Темная южная ночь. Вязкая темнота. Нет никакой разницы между открытыми и закрытыми глазами. Пальцы моих ног свисают над бездной. Справа, далеко внизу мелькают огоньки. Ноги и правую руку уже сводит, пощипываю и растираю их левой.

Очень холодно.

Постепенно низменные мысли о бабах и их кретинах-мужьях отступают, хочется думать о глобальном и вечном — о завтрашнем концерте. Где-то в глубине сознания вспыхивает опасение, что Андрею так и забыли сказать об окончании концерта и мы находимся примерно в одинаковом положении; начинаю нервно похохатывать.

Проходит недели три, и вот в необозримой дали, в толстой осязаемой гуще темноты возникает серая полоска, даже не полоска, а какой-то дрожащий блик. Неужели рассвет?

Закрываю глаза, считаю про себя до сорока семи, открываю — да, начинается рассвет, никаких сомнений. Но внизу по-прежнему темно. Что ждет меня там: острые камни, шипы искореженной металлической арматуры, просто голый асфальт — это важно, это жизненно важно.

Еще раз закрываю глаза, чтобы, выждав, увидеть все сразу. Страшно, ох как страшно их открывать. Потом, испугавшись, что могут пройти ещё сутки и будет опять темнота, поднимаю веки.

Прямо подо мною ровненько стоят десятиметровые кроссовки «рибок», а рядом уложен гигантский макет бутылки из-под портвейна.

Моргаю, фокус изменяется, и я отчетливо вижу, что нахожусь в полуметре от земли.

Теперь проблема слезть. Ноги и туловище окостенели. Отталкиваюсь левой рукой от стены и оказываюсь через мгновение стоящим на земле и обутым в собственные кроссовки. Шнурки болтаются, но нагнуться нет никакой возможности.

После гигантского усилия переставляю левую ногу сантиметров на тридцать, затем подтягиваю к ней правую, потом ещё и ещё, и через некоторое время оказываюсь перед подъездом с другой стороны.

Без всякого удивления, но с отвращением понимаю, что дом, стоящий на очень крутой горе, имеет с одной стороны пять этажей, а с другой — неполных три. И да наплевать на них на всех.

Местность вокруг напоминает украинскую деревеньку, только дом уродливым зубом торчит на пригорке.

Переставляя «подставки», как Роботек, двигаюсь вниз в направлении далекого моря.

Пейзаж совершенно деревенский: слева одноэтажный покосившийся продовольственный магазин «Мираж» с примерзшей к нему пригорбачёвской очередью, справа глинобитные гоголевские мазанки, украшенные антеннами спутникового телевидения.

Способ, которым я передвигаюсь, напоминает краба или движение иголки у швейной машинки «оверлок».

Со стороны я, наверное, кажусь девушкой, оставившей свою невинность пяти-шести мужикам сразу, или наездником-новичком, проскакавшим миль четыреста по горам.
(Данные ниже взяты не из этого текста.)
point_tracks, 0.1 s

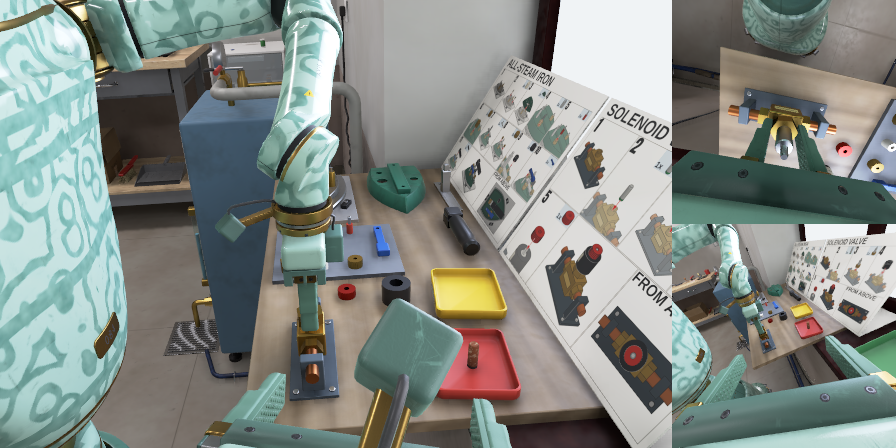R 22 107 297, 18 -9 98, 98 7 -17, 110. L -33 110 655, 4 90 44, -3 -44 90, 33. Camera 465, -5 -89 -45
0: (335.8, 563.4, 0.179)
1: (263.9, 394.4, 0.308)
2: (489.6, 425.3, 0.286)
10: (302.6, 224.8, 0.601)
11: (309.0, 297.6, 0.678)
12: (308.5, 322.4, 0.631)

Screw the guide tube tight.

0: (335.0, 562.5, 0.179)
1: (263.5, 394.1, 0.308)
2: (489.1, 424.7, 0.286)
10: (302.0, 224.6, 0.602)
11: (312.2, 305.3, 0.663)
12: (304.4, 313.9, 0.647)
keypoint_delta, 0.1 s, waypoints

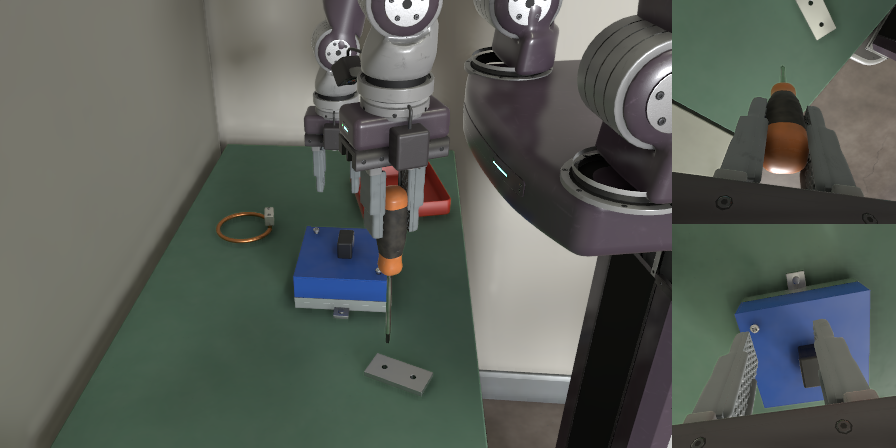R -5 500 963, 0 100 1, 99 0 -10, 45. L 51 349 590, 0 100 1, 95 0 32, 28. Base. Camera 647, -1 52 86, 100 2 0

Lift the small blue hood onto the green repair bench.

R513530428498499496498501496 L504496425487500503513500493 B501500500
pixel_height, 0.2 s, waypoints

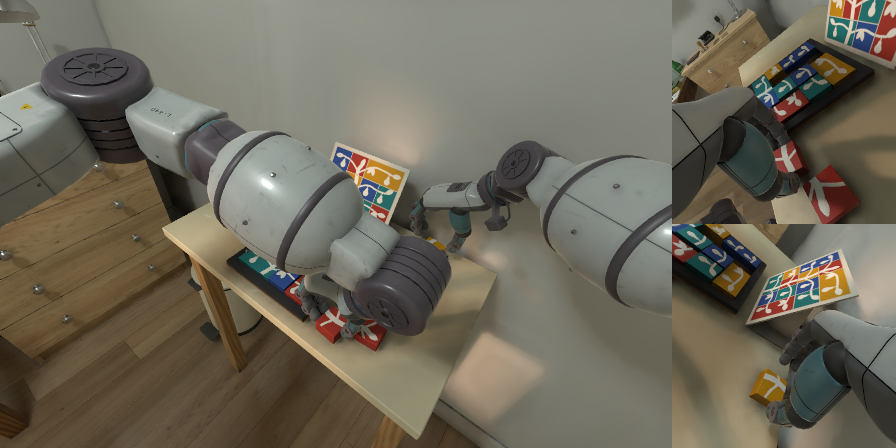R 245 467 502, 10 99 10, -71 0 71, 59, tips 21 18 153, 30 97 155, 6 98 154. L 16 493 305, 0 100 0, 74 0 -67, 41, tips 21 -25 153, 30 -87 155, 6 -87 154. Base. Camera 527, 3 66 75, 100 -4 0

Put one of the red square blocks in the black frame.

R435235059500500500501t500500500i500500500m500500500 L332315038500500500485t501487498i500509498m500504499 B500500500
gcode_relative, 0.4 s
Наконец останавливаюсь в тенёчке около раскидистой палки с бельевой верёвкой, хватаюсь левой рукой за верёвку, отдыхаю.

Надо же, думаю, как может один и тот же человек быть похожим на всё сразу, потому что сейчас я похож на небольшую опору линии высоковольтной передачи.
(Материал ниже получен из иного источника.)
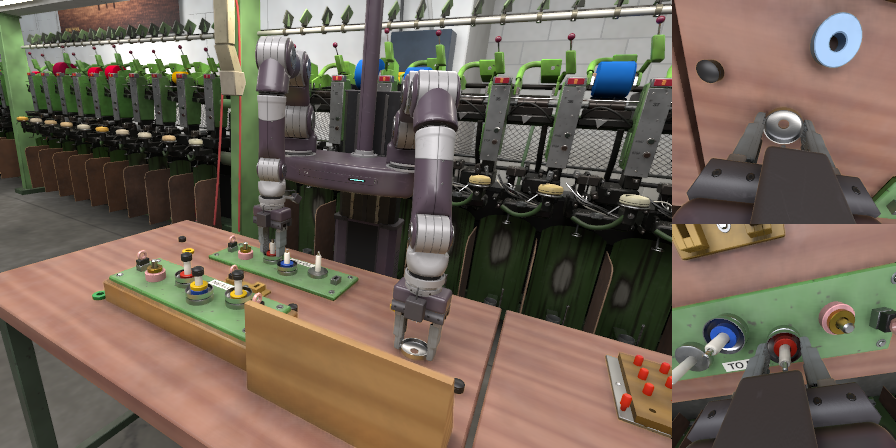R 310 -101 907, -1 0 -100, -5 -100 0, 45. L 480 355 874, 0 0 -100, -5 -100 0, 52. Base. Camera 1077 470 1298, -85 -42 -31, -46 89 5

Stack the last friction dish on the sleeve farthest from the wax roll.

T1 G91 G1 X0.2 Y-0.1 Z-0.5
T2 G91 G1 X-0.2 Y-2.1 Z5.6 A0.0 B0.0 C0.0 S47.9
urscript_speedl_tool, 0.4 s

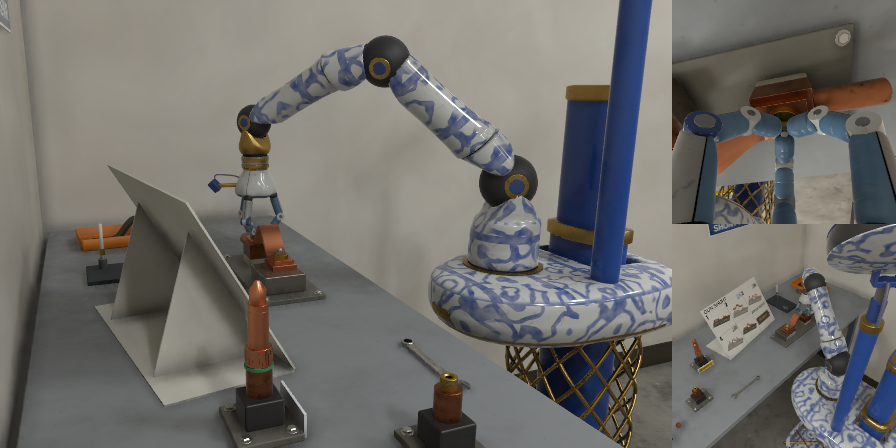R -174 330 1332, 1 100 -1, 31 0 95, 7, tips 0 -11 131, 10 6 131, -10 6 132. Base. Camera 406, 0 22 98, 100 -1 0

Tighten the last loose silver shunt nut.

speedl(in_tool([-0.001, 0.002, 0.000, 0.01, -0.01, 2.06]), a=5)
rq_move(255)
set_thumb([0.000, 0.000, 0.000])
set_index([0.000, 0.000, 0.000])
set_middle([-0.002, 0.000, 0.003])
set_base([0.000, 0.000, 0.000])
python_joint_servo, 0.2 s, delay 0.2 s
Внизу под моими ажурными пролётами лежит человеческое существо мужского пола лет четырех-пяти. И по недвусмысленной позе, сильному запаху и хамскому выражению на недетском лице безошибочно определяю, что он — «в хлам», хотя издали похож на мёртвого.
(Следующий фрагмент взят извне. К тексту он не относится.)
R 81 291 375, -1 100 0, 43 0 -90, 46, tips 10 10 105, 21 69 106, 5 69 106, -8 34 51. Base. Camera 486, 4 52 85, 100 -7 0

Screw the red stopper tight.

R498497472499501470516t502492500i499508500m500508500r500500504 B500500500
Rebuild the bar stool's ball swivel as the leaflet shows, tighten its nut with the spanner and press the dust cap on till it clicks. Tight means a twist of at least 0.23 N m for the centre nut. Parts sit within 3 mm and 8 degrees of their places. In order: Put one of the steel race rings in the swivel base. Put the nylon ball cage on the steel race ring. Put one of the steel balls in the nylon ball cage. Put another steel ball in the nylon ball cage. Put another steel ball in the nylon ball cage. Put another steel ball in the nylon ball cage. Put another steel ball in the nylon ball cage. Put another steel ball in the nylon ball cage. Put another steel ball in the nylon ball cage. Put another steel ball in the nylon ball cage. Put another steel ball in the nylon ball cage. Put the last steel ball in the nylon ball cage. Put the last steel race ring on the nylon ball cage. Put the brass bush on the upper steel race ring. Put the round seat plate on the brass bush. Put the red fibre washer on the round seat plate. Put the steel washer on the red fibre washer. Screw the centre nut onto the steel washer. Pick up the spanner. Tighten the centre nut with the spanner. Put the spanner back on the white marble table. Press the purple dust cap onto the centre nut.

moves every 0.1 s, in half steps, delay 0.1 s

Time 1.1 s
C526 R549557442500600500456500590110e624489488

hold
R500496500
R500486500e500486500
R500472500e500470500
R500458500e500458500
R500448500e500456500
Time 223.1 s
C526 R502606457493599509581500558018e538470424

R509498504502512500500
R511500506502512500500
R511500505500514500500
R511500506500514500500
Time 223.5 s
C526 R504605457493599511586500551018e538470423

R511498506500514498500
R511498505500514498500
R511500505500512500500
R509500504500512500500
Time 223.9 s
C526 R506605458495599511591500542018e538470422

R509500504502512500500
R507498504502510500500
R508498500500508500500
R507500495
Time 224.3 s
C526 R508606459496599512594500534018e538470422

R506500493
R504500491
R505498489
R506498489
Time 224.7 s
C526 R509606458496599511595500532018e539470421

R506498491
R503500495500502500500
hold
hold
Судя по загадочному названию продмага — «Мираж», где-то рядом должен находиться и детсадовский вытрезвитель «Детский лепет», куда, наверное, его можно выгодно сдать.

— Ты что это, хлопчик, с ероплана упал? Идешь, как лётчик Маресьев с переломанными ногами?

Поворачиваю голову: рядом стоит полная румяная тетка с добрым лицом, смотрит участливо.

— Да вроде того, мамаша, я же советский человек.

Тётка на старом мужнином галстуке держит небольшую козу — или купила только что, или, наоборот, убивать ведет. Коза как коза, только я этих животных уже давно ненавижу.

А то меня как-то в Киеве пригласили сфотографироваться верхом на настоящем горном козле. Я-то, конечно, всегда с радостью, но козёл-то уж шибко бойкий. Я пока на него усаживался, двое его за рога держали, а то он всё норовил рогом мне под ребро сунуть. Наконец сел, держу крепко обеими руками. Рога острые, здоровые, как руль у мотоцикла «Харлей-Дэвидсон-750». Ну, сделали они пару снимков и пошли курить. «Догоняй», — говорят. А я, если одну руку отпущу, второй уже не справляюсь: козёл прямо в сердце ткнуть хочет, а уж о том, чтобы два рога бросить, и речи нет. Потом уже узнал, что это у них шутка такая, а так два дня просидел, начал уж от скуки кругами гонять, то рысью, то галопом, объездил как следует и прямо на нем в Москву прискакал.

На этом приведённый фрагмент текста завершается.